Not a general agent benchmark. OdysseyArena specifically tests inductive reasoning. It does not measure tool use fluency, instruction following, multi-modal understanding, or other agent capabilities. Use it as one axis of evaluation, not the only one.
Four primitives do not cover all environments. Real-world tasks often involve social dynamics, adversarial actors, or non-stationary rules that shift mid-episode. The framework assumes the transition function is fixed within an episode.

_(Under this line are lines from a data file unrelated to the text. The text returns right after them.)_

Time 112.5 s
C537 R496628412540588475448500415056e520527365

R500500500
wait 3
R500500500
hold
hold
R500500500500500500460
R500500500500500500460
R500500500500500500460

Long-horizon evaluation is expensive. A single task at 200 steps with 4 trials requires 800 LLM calls. Budget accordingly and use OdysseyArena-Lite (120 tasks, shorter horizons) for initial screening before Challenge-level evaluation.
Loop ratio is a symptom, not a diagnosis. A high loop ratio indicates stagnation but doesn't explain why the agent fails to update its hypothesis. Deeper analysis of the reasoning traces is needed for root-cause understanding.
Open-source models struggle severely. The paper shows models below ~70B parameters achieve near-zero performance on inductive tasks. This benchmark is most informative for comparing frontier-class models against each other.

Reference

Paper: OdysseyArena: Benchmarking Large Language Models For Long-Horizon, Active and Inductive Interactions (Xu et al., 2026). Look for: Table 2 (full model comparison), Figure 4 (inductive vs. deductive gap), Figure 7 (loop ratio correlation with failure), and Appendix A (formal primitive definitions). Code at github.com/xufangzhi/Odyssey-Arena.